Description
For this assignment, you will build a simple analysis program that will compute basic statistics
for a list of DNA strings. Your program should work as follows:
-The program will accept as a command line argument the name of a text file that will contain an
arbitrary list of DNA strings. (ie. ~/assign1/filename.txt) DNA strings consist of a sequence of
nucleotides (A,C,T, or G). There will be 1 string per line of the file. No guarantees on
capitalization.
-The program will then compute the sum, mean, variance, and standard deviation of the length of
the DNA strings in the list. It will also compute the relative probability of each nucleotide
(A,C,T, or G), as well as the probability of each nucleotide bigram (AA, AC, AT, AG, CA, CC,
CT, CG, etc) across the entire collection.

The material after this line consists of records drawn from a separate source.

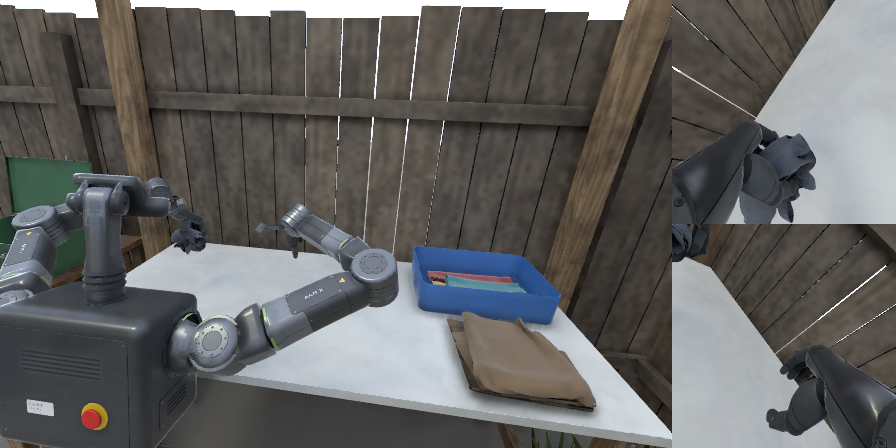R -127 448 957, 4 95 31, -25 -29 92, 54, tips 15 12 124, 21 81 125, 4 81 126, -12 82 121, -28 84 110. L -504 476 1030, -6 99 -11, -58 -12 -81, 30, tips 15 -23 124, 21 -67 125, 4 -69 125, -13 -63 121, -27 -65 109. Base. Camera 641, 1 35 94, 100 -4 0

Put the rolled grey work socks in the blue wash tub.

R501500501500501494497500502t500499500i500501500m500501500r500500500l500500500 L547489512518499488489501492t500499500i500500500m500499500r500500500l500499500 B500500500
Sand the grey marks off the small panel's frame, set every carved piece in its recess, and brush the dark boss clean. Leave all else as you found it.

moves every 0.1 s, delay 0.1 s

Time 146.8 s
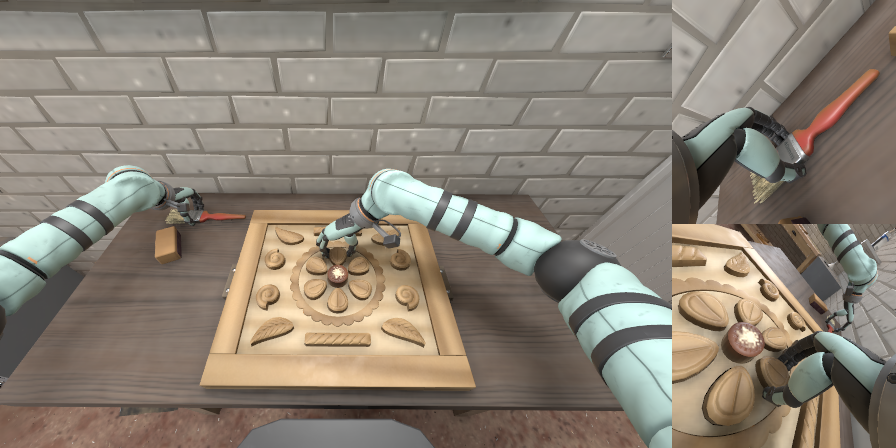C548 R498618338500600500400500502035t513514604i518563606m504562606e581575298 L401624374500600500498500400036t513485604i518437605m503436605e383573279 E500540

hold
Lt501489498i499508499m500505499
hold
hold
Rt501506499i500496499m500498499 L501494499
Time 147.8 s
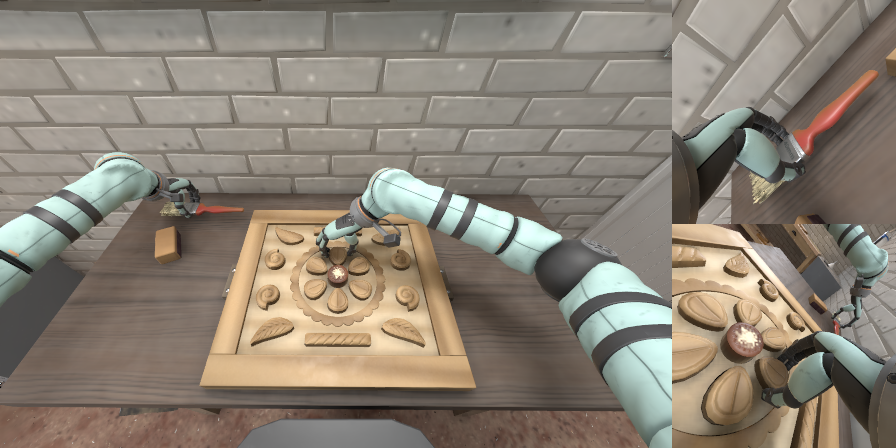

-The program will output the labeled results to a file called yourname.out. At the top of the file,
output your name, student id, etc.
-After printing the summary statistics to yourname.out, you will generate 1000 DNA strings
whose lengths follow a Gaussian distribution with the same mean and variance as calculated
above. The relative frequency of nucleotides will also follow the statistics calculated above.
Append the 1000 strings to the end of yourname.out.
-The program will then ask the user if they want to process another list.
-If not, the program will exit. If so, the program will prompt for the name of the next file, process
it, and append the results to the output file.
Hints
To generate the length of a string from a Gaussian distribution with mean µ and variance
σ
2
, you can use the rand() function (normalized – see RAND_MAX) to generate 2
random numbers, a and b, uniformly distributed in [0,1). Using the Box-Muller
transform it is then possible to compute a random variable C, such that:
C = sqrt(-2 ln (a)) * cos(2πb)
Here C is a standard Gaussian with mean 0 and variance 1. You can then convert to a
normal random variable D with mean µ and variance σ
2 as follows:
D = σC + µ
Note that here we use the standard deviation, σ, which as you know from basic statistics
is simply the square root of variance.
The Rules
– You may NOT use any non-primitive data structures to do the math. (No arrays,
Vectors, Lists, etc) Just use individual primitive variables (int, double, etc) and std
strings. Hopefully this will convince you that data structures make programs more
efficient and easier to write. (Though I suspect you know this already…) Of course, to
do the file processing you may use any of the C++ IO classes.
– For this assignment, you must work individually. You may work in pairs in future
assignments, but I want you all to write some code on your own first.
– Develop using any IDE you want, but make sure your code runs correctly with g++.
Make sure to provide a Makefile so I can build your code easily. (See “Assignments” for
a sample Makefile.)
– Feel free to use whatever textbooks or Internet sites you want to refresh your memory
with C++ IO operations, just cite them in a README file turned in with your code. All
code you write, of course, must be your own.
Due Date
This assignment is due at 11:59pm on 9-13-2017. Submit it using Blackboard following the
submission instructions available under “Course Documents”. We’ll spend a few minutes
discussing your experience with this assignment in class.
Grading
Grades will be based on correctness, adherence to the guidelines, and code quality (including the
presence of meaningful comments). An elegant, OO solution will receive much more credit than
procedural spaghetti code. I assume you are familiar with the standard style guide for C++,
which you should follow. (See the course page on Blackboard for a C++ style guide.)